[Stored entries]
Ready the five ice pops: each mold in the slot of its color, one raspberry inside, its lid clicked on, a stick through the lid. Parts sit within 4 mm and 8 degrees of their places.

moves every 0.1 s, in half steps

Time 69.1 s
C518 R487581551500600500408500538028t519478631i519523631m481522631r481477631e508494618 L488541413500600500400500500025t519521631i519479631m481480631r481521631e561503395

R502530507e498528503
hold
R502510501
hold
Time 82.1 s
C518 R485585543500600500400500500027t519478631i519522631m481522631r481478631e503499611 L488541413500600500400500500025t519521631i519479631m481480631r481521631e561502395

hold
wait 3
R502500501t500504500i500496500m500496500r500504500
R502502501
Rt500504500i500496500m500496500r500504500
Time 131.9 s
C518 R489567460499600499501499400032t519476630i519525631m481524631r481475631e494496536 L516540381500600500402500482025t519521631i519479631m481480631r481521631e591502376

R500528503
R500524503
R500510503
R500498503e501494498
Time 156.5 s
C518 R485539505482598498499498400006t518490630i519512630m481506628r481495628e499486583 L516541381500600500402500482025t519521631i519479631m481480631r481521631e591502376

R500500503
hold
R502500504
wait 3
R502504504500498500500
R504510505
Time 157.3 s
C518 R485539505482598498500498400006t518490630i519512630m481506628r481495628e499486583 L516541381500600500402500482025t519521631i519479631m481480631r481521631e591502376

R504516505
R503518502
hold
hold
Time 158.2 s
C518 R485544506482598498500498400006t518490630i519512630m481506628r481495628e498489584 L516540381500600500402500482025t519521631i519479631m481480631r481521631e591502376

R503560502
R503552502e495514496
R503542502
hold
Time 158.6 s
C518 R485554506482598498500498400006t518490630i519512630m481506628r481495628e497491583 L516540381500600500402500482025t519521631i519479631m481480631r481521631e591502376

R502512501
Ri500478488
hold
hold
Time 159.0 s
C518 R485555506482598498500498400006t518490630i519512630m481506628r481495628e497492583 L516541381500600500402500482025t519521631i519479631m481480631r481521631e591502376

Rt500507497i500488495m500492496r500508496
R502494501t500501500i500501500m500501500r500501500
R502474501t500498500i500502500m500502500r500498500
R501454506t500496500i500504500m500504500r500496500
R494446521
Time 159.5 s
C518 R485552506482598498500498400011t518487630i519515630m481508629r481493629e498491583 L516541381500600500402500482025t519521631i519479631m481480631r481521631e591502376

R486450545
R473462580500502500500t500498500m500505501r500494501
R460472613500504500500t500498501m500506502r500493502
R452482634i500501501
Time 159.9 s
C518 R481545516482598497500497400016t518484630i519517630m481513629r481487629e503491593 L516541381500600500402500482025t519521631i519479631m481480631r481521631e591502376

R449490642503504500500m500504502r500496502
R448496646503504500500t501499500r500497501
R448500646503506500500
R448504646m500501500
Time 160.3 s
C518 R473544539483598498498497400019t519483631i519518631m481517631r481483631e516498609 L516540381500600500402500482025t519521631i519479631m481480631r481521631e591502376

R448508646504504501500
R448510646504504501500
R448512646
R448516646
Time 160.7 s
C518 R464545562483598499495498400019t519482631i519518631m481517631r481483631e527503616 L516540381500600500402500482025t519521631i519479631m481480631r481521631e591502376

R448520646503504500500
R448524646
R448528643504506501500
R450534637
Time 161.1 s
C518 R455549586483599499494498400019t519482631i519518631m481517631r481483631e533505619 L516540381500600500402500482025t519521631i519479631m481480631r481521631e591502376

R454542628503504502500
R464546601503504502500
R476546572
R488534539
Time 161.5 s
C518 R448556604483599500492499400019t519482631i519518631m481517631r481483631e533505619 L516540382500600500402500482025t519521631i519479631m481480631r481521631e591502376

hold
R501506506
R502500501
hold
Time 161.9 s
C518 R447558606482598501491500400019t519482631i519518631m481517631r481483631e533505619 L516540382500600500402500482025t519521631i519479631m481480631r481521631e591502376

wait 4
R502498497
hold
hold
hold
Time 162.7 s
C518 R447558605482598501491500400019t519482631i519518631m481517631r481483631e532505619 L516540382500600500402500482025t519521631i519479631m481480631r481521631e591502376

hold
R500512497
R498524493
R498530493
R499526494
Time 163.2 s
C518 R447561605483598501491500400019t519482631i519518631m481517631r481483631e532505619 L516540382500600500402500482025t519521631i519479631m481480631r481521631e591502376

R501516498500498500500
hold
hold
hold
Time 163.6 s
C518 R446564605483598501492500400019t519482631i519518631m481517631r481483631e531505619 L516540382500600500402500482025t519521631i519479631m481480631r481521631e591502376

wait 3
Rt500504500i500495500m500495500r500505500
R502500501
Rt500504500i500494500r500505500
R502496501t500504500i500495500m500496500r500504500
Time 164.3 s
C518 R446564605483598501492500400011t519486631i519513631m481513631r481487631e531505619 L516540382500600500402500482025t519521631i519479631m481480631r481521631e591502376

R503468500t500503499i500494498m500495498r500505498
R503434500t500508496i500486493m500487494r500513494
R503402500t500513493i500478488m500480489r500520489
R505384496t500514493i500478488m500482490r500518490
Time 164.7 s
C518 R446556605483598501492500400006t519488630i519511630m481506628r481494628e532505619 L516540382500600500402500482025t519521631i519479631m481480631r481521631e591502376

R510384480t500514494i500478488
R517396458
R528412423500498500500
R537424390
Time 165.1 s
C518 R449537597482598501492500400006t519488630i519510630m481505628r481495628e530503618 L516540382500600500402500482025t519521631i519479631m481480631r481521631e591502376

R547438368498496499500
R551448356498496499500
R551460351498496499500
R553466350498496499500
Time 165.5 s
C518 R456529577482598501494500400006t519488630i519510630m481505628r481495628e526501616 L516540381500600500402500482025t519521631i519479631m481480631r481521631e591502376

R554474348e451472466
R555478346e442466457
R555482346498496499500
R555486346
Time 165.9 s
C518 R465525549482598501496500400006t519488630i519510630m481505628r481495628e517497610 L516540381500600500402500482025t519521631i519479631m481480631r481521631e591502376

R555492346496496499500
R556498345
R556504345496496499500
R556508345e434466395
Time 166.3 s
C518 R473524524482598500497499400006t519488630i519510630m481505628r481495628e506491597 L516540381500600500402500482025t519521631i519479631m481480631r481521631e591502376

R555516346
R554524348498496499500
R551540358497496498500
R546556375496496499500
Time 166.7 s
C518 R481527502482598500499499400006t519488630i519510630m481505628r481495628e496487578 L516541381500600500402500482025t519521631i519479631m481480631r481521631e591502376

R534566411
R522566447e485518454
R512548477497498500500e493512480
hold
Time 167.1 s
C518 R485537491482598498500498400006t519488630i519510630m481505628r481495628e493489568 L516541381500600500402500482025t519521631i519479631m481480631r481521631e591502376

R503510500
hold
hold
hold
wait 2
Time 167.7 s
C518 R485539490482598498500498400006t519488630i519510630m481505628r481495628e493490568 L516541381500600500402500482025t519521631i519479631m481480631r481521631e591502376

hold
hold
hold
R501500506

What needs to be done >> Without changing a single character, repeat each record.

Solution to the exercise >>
Ready the five ice pops: each mold in the slot of its color, one raspberry inside, its lid clicked on, a stick through the lid. Parts sit within 4 mm and 8 degrees of their places.

moves every 0.1 s, in half steps

Time 69.1 s
C518 R487581551500600500408500538028t519478631i519523631m481522631r481477631e508494618 L488541413500600500400500500025t519521631i519479631m481480631r481521631e561503395

R502530507e498528503
hold
R502510501
hold
Time 82.1 s
C518 R485585543500600500400500500027t519478631i519522631m481522631r481478631e503499611 L488541413500600500400500500025t519521631i519479631m481480631r481521631e561502395

hold
wait 3
R502500501t500504500i500496500m500496500r500504500
R502502501
Rt500504500i500496500m500496500r500504500
Time 131.9 s
C518 R489567460499600499501499400032t519476630i519525631m481524631r481475631e494496536 L516540381500600500402500482025t519521631i519479631m481480631r481521631e591502376

R500528503
R500524503
R500510503
R500498503e501494498
Time 156.5 s
C518 R485539505482598498499498400006t518490630i519512630m481506628r481495628e499486583 L516541381500600500402500482025t519521631i519479631m481480631r481521631e591502376

R500500503
hold
R502500504
wait 3
R502504504500498500500
R504510505
Time 157.3 s
C518 R485539505482598498500498400006t518490630i519512630m481506628r481495628e499486583 L516541381500600500402500482025t519521631i519479631m481480631r481521631e591502376

R504516505
R503518502
hold
hold
Time 158.2 s
C518 R485544506482598498500498400006t518490630i519512630m481506628r481495628e498489584 L516540381500600500402500482025t519521631i519479631m481480631r481521631e591502376

R503560502
R503552502e495514496
R503542502
hold
Time 158.6 s
C518 R485554506482598498500498400006t518490630i519512630m481506628r481495628e497491583 L516540381500600500402500482025t519521631i519479631m481480631r481521631e591502376

R502512501
Ri500478488
hold
hold
Time 159.0 s
C518 R485555506482598498500498400006t518490630i519512630m481506628r481495628e497492583 L516541381500600500402500482025t519521631i519479631m481480631r481521631e591502376

Rt500507497i500488495m500492496r500508496
R502494501t500501500i500501500m500501500r500501500
R502474501t500498500i500502500m500502500r500498500
R501454506t500496500i500504500m500504500r500496500
R494446521
Time 159.5 s
C518 R485552506482598498500498400011t518487630i519515630m481508629r481493629e498491583 L516541381500600500402500482025t519521631i519479631m481480631r481521631e591502376

R486450545
R473462580500502500500t500498500m500505501r500494501
R460472613500504500500t500498501m500506502r500493502
R452482634i500501501
Time 159.9 s
C518 R481545516482598497500497400016t518484630i519517630m481513629r481487629e503491593 L516541381500600500402500482025t519521631i519479631m481480631r481521631e591502376

R449490642503504500500m500504502r500496502
R448496646503504500500t501499500r500497501
R448500646503506500500
R448504646m500501500
Time 160.3 s
C518 R473544539483598498498497400019t519483631i519518631m481517631r481483631e516498609 L516540381500600500402500482025t519521631i519479631m481480631r481521631e591502376

R448508646504504501500
R448510646504504501500
R448512646
R448516646
Time 160.7 s
C518 R464545562483598499495498400019t519482631i519518631m481517631r481483631e527503616 L516540381500600500402500482025t519521631i519479631m481480631r481521631e591502376

R448520646503504500500
R448524646
R448528643504506501500
R450534637
Time 161.1 s
C518 R455549586483599499494498400019t519482631i519518631m481517631r481483631e533505619 L516540381500600500402500482025t519521631i519479631m481480631r481521631e591502376

R454542628503504502500
R464546601503504502500
R476546572
R488534539
Time 161.5 s
C518 R448556604483599500492499400019t519482631i519518631m481517631r481483631e533505619 L516540382500600500402500482025t519521631i519479631m481480631r481521631e591502376

hold
R501506506
R502500501
hold
Time 161.9 s
C518 R447558606482598501491500400019t519482631i519518631m481517631r481483631e533505619 L516540382500600500402500482025t519521631i519479631m481480631r481521631e591502376

wait 4
R502498497
hold
hold
hold
Time 162.7 s
C518 R447558605482598501491500400019t519482631i519518631m481517631r481483631e532505619 L516540382500600500402500482025t519521631i519479631m481480631r481521631e591502376

hold
R500512497
R498524493
R498530493
R499526494
Time 163.2 s
C518 R447561605483598501491500400019t519482631i519518631m481517631r481483631e532505619 L516540382500600500402500482025t519521631i519479631m481480631r481521631e591502376

R501516498500498500500
hold
hold
hold
Time 163.6 s
C518 R446564605483598501492500400019t519482631i519518631m481517631r481483631e531505619 L516540382500600500402500482025t519521631i519479631m481480631r481521631e591502376

wait 3
Rt500504500i500495500m500495500r500505500
R502500501
Rt500504500i500494500r500505500
R502496501t500504500i500495500m500496500r500504500
Time 164.3 s
C518 R446564605483598501492500400011t519486631i519513631m481513631r481487631e531505619 L516540382500600500402500482025t519521631i519479631m481480631r481521631e591502376

R503468500t500503499i500494498m500495498r500505498
R503434500t500508496i500486493m500487494r500513494
R503402500t500513493i500478488m500480489r500520489
R505384496t500514493i500478488m500482490r500518490
Time 164.7 s
C518 R446556605483598501492500400006t519488630i519511630m481506628r481494628e532505619 L516540382500600500402500482025t519521631i519479631m481480631r481521631e591502376

R510384480t500514494i500478488
R517396458
R528412423500498500500
R537424390
Time 165.1 s
C518 R449537597482598501492500400006t519488630i519510630m481505628r481495628e530503618 L516540382500600500402500482025t519521631i519479631m481480631r481521631e591502376

R547438368498496499500
R551448356498496499500
R551460351498496499500
R553466350498496499500
Time 165.5 s
C518 R456529577482598501494500400006t519488630i519510630m481505628r481495628e526501616 L516540381500600500402500482025t519521631i519479631m481480631r481521631e591502376

R554474348e451472466
R555478346e442466457
R555482346498496499500
R555486346
Time 165.9 s
C518 R465525549482598501496500400006t519488630i519510630m481505628r481495628e517497610 L516540381500600500402500482025t519521631i519479631m481480631r481521631e591502376

R555492346496496499500
R556498345
R556504345496496499500
R556508345e434466395
Time 166.3 s
C518 R473524524482598500497499400006t519488630i519510630m481505628r481495628e506491597 L516540381500600500402500482025t519521631i519479631m481480631r481521631e591502376

R555516346
R554524348498496499500
R551540358497496498500
R546556375496496499500
Time 166.7 s
C518 R481527502482598500499499400006t519488630i519510630m481505628r481495628e496487578 L516541381500600500402500482025t519521631i519479631m481480631r481521631e591502376

R534566411
R522566447e485518454
R512548477497498500500e493512480
hold
Time 167.1 s
C518 R485537491482598498500498400006t519488630i519510630m481505628r481495628e493489568 L516541381500600500402500482025t519521631i519479631m481480631r481521631e591502376

R503510500
hold
hold
hold
wait 2
Time 167.7 s
C518 R485539490482598498500498400006t519488630i519510630m481505628r481495628e493490568 L516541381500600500402500482025t519521631i519479631m481480631r481521631e591502376

hold
hold
hold
R501500506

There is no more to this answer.